One great example comes from Tesla, the high-end electric vehicle company. 29,000 Teslas were recalled by the National Highway Traffic Safety Administration for a software update in January 2014. Instead of having to arrange for nearly 30 thousand Teslas to get updated in a mechanic shop, Tesla issued an “over-the-air software update” that fixed the issue. Wired Magazine called this “the best example yet of the Internet of Things.”
4. Service & Support: Warranty Cost Management
If a company is able to continually monitor product usage, it can actually identify and prevent potential warranty compliance issues. Additionally, connected M2M devices can automatically notify operators when compliance issues occur, so the company can alert customers and help them avoid potential product failures.
Let’s look at an organization that manufactures swimming pool equipment, including water pumps. Say the pump is designed to operate with only a 10% duty cycle, but a customer is operating the pumps at 50% duty cycle. If the pump is IoT-enabled, the organization can warn the consumer that they’re using it the pump too often, and then explain (perhaps through an automated email) that it’s not designed to be used that way. By expressing that using the pump at 50% duty cycle instead of 10% could constitute in a voided warranty, the company may be able to get the user to become compliant before there is a failure.
5. Informational & Operational Technology: Automated Analytics & Actions
This may be the area with the most opportunity for M2M applications. Automated analytics allow systems to establish rules, business logic, and algorithms in near real-time. These functions can analyze and correlate all of a company’s unstructured transactional and sensor data to further optimize its business processes.
For example, by analyzing the data of power outages after storms, a large power company may be able to position field service technicians in the optimized locations during and after major storms. By doing this, the power company can help decreases outage times for the customer, which increases the value of the company itself and its profitability.

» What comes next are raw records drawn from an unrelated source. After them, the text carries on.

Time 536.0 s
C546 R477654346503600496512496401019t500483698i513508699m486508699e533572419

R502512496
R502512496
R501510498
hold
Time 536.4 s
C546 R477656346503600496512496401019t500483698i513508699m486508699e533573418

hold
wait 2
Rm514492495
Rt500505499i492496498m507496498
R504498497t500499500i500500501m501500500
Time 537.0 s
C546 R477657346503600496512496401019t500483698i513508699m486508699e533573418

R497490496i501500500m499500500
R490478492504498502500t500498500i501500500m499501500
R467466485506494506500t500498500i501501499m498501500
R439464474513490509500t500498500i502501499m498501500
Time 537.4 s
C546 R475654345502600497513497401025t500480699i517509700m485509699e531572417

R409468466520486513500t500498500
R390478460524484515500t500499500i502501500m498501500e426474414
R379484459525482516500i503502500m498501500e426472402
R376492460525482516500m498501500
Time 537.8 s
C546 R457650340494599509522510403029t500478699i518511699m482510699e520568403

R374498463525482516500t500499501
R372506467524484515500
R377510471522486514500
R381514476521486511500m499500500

6. Direct-To-Customer Engagements: Customer Self Service
If devices are connected, businesses can allow customers to more quickly diagnose issues and resolve issues themselves based on the data that the organization gathers from the product. This is a disruption of the customer service market, and we believe it’s going to make waves.

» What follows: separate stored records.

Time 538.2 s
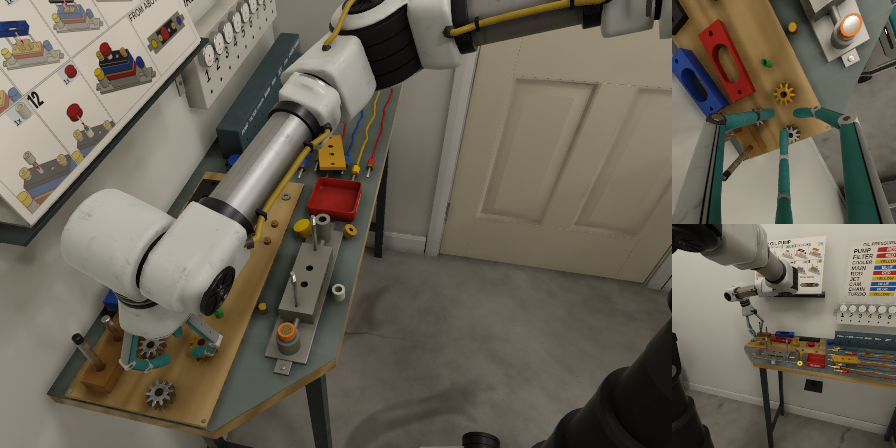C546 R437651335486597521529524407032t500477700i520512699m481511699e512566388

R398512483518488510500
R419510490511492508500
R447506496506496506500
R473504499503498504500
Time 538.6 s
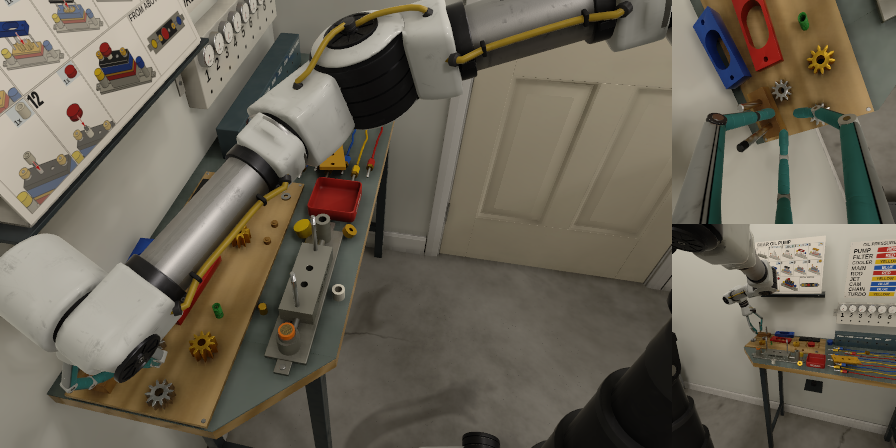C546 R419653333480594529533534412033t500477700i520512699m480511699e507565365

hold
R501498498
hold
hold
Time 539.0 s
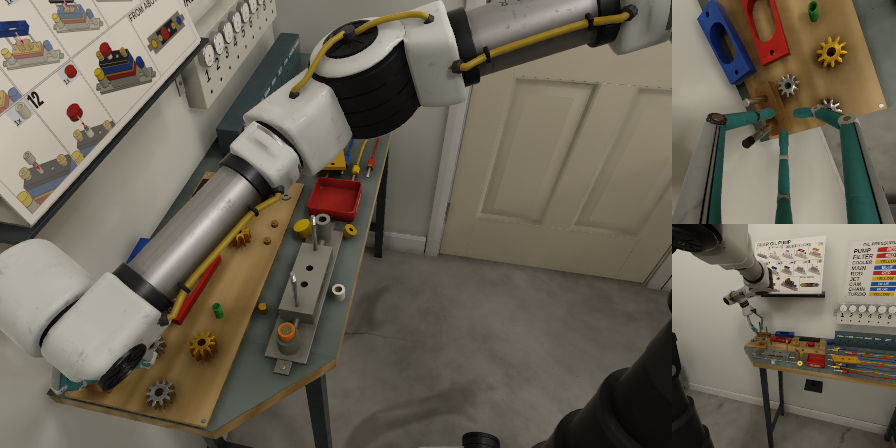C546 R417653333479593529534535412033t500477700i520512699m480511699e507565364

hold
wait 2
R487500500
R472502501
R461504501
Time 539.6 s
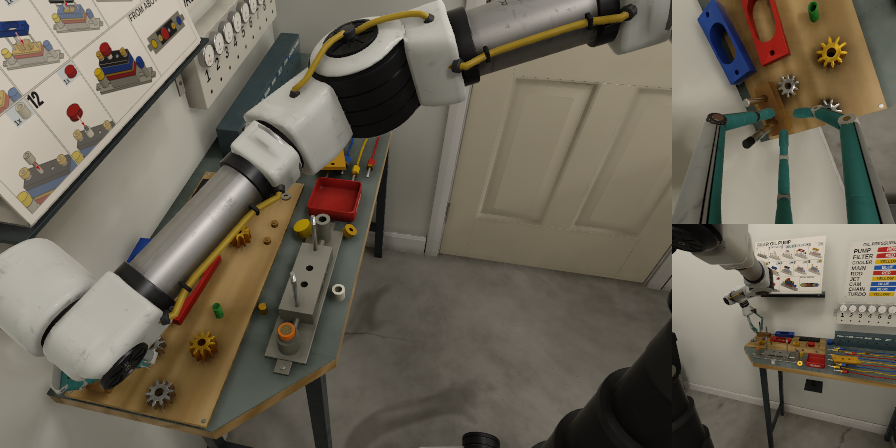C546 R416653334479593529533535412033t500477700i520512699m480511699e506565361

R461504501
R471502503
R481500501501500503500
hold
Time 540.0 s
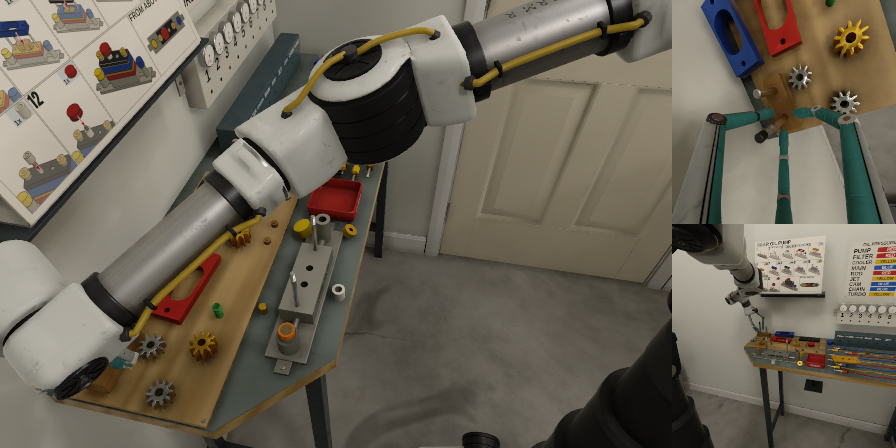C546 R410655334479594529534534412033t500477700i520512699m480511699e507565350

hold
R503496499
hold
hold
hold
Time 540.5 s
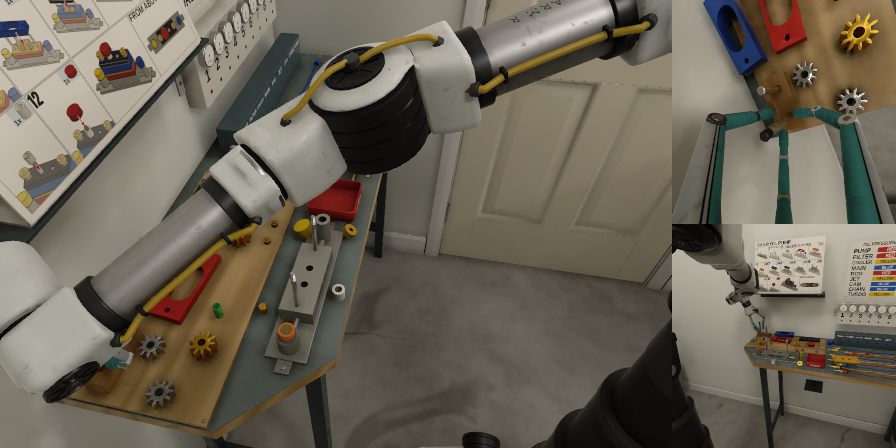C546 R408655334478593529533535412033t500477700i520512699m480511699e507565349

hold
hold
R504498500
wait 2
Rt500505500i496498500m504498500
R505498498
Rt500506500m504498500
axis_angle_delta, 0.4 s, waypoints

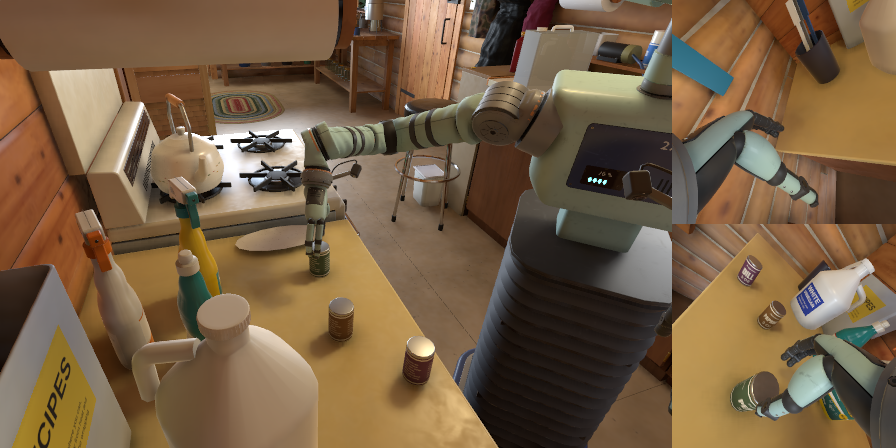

Take a connected vacuum cleaner, for example. A manufacturer can add sensors throughout the vacuum. Once it senses that there is a problem area—for example, low suction—it can send that data in an email to the customer,warning them that their vacuum isn’t operating correctly. It could even go so far as to coach them through the troubleshooting steps based on the data. So instead of a customer having to parse through the user guide and figure out what the problem is, the vacuum can simply tell them, and then guide the user toward the right solution. While this is extremely helpful for the customer, it also helps the vacuum company save money by preventing any personnel from getting involved directly with the customer.
Connected devices will revolutionize how we think about focus areas for all businesses. The first step toward this goal will be for the conversation to shift away from simple consumer-based use cases and instead focus more on business process optimization and value delivery. There is real hard dollar return on investment to be had, and these aforementioned examples are just a sample of the opportunity for IoT and M2M applications.